========== Глава 2. Посмотри в глаза палачу ==========
Священник не солгал: солдаты действительно нашли беглянку на Гревской площади. Правда, прежде чем они схватили её, им довелось столкнуться с противником не менее одержимым, чем поверженные бродяги. В защиту цыганки выступила обитательница Крысиной норы, затворница Гудула, вот уже пятнадцать лет отмаливающая неведомый грех и проклинающая цыган на все лады. То была настоящая отшельница, питающаяся подаянием, спавшая на голых камнях без огня зимой, прикрывшись лишь рубищем. У парижан её подвижничество пользовалось признанием. Тристан не испытывал священного благоговения перед вретишницей, заживо похоронившей себя в зловонном склепе, но её слова имели для него вес. Он знал о её ненависти к цыганам. И поначалу Гудуле, утверждавшей, что колдунья укусила её и сбежала, почти удалось обмануть Великого прево. Долг велел Тристану продолжать погоню, но он чуял подвох в словах вретишницы, поэтому не отходил далеко от кельи. Сомнений добавил один из стрелков, подметивший странности в сбивчивом рассказе Гудулы и искорёженные прутья решётки, которые явно выбивали изнутри. Вретишнице сказать бы, что это она сломала решётку, пытаясь выбраться, чтобы догнать девчонку. Дескать, пока возилась, не заметила, в какую сторону ударилась мерзавка. А она, объятая волнением, валила всё на крестьянскую телегу и совсем запуталась.
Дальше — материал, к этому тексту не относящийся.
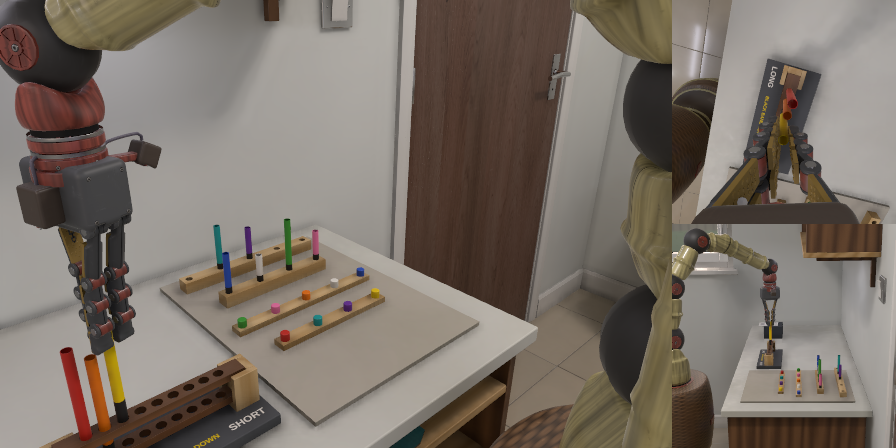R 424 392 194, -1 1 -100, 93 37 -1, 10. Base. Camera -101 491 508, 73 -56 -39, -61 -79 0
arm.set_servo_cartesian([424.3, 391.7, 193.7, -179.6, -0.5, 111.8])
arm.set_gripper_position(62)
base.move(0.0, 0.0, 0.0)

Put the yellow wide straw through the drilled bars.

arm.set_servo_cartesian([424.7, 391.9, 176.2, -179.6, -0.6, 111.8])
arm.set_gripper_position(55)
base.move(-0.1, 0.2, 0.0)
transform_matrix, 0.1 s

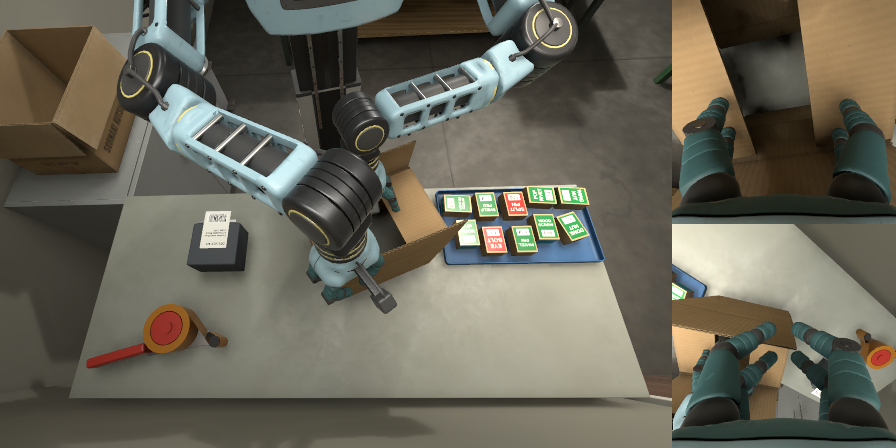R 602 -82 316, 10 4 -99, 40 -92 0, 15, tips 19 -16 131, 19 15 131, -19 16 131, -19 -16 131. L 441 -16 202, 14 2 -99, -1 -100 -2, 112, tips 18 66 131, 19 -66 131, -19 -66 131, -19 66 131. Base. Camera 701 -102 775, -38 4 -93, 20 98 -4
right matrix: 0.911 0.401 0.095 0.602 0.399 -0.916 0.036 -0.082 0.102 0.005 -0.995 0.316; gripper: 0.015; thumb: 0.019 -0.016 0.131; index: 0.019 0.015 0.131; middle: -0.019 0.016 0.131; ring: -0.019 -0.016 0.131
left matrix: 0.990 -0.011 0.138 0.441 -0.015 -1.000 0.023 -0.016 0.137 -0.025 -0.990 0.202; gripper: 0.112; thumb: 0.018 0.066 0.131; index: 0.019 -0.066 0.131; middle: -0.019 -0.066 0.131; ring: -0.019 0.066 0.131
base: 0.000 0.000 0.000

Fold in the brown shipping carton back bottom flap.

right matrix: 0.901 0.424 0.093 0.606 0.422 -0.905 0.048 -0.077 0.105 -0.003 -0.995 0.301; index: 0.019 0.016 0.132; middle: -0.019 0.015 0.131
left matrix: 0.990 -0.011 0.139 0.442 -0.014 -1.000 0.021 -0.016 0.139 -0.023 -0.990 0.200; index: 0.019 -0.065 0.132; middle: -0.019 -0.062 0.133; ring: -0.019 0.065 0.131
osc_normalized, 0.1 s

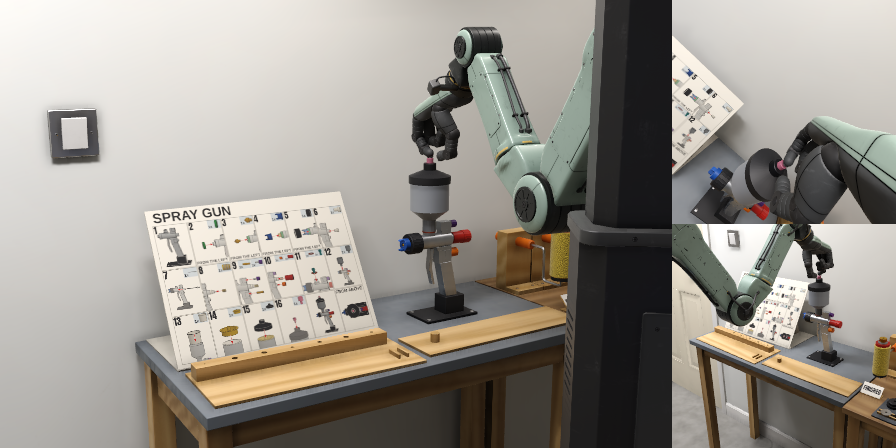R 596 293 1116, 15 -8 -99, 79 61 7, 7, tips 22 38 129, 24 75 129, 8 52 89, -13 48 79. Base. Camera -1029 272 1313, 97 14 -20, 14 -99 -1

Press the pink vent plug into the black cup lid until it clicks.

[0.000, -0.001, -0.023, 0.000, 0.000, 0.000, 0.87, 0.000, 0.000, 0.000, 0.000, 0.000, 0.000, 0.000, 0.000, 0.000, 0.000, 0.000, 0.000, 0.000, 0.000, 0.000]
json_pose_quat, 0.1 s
Всё же королевский кум отступился от старухи, потеряв надежду добиться от неё чего-нибудь вразумительного. Так же неохотно уходит, повинуясь свисту хозяина, терьер, почти разрывший нору, в которой спряталась лисица. Он знает, что добыча там, осталось приложить совсем немного усилий, чтобы схватить её. Кровь его кипит в охотничьем азарте. Возможно, Тристан так и покинул бы Гревскую площадь, что, впрочем, лишь отсрочило бы поимку цыганки, но вмешался случай в лице капитана де Шатопер, рыцаря в сияющих латах. При звуке его голоса беглая колдунья забыла об опасности и с призывным криком бросилась к окошку кельи, где её прятала вретишница. Феб не слышал зова Эсмеральды. Зато услышал Тристан л’Эрмит.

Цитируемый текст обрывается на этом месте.